Month three of 2017 is in the bag.

music selection:  “Wild Thing” — Tone Loc

weigh-in:  213.0 (1.0)

 

ASSETS:

Wells Fargo (taxable): This is up 150 dollars to 30,686.  Yield on market price is 10.49%.

Interactive Brokers (taxable): This is up 8,268 from 277,750 to 286,018.  That is a monthly gain of 2.98%.  Yield against market price is 8.02% in this account.

Interactive Brokers (tIRA): This is up … wait for it … 3 dollars since last month.  Current mark – 147,687.  I’m still waffling on whether to start converting this to a Roth account.  I will probably now wait to see how the Republican tax reform shakes out before making an election.

Checking: Cold hard cash is up 749 dollars since last month to 10,345.

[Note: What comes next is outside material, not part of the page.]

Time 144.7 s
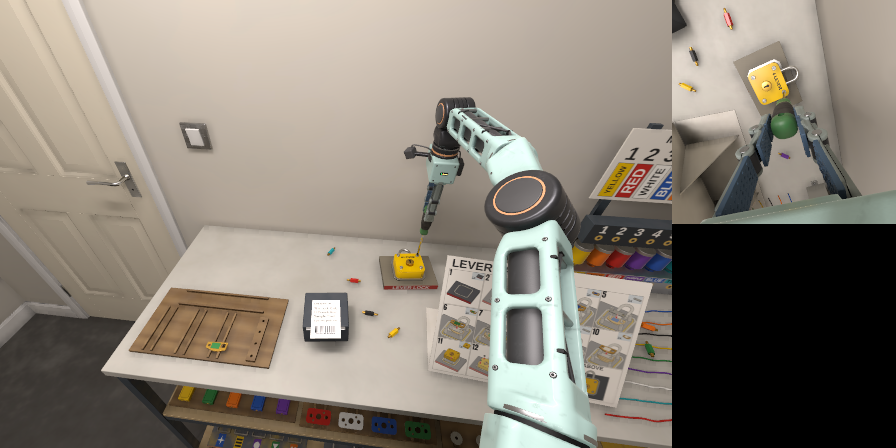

Tax refund applied to 2017 liability: This is up to 8,510 thanks to tax loss harvesting and another year of collecting the maximum Obamacare subsidy.  That trick is probably played out as I am out of material tax losses to harvest and hope not to create any new ones!

 

LIABILITIES:

Home – paid.

Car – paid.

Tax liability for 2017 is hard to pin down but it looks like it could be a few thousand over what I have applied from prior refunds.  I’ll probably make some estimated payments just to be sure.

 

WITHDRAWAL RATE:

My withdrawal rate (based on assumed 25,000 annual withdrawals) is 5.27%.  Projected twelve month dividends, distributions, and interest come to 26,148 or 104.59% of budget.  I collected 596 in options income for the month of March.  Based on my current pace for the year, annual options income will come in around 28,839 or over 115% of budget.  Things look pretty rosy.

 

SPENDING:

Total spending for the month came in at 1,453.  That is an improvement from prior months.  My current pace annualizes out to 19,412, leaving 5,588 of slack in the budget.  Some of that will go to pre-paying 2017 tax liability though.

Devour your prey raptors!

{ 2 comments… add one }
  • Chris B April 6, 2017, 4:16 pm

    The most meaningful summary metrics are your withdraw rate and your savings rate. I see your withdraw rate falling over time. What’s your savings rate / portfolio growth rate?

    With a 5.27% withdraw rate, you will soon have a decision to make. Is your end game to:
    1) Scale back to a lower risk portfolio that will fall less in the next recession, and get to a point where you can set it and forget it, or…
    2) Maintain a growth perspective and generate as much reinvestable income as possible here and now. Continue active trading of riskier-than-average assets in the foreseeable future?

    Not sure which path I’d choose in your position – pursuit of safety or growth – so your rationale is of interest. My portfolio already resembles the safety choice, but I am also not FI.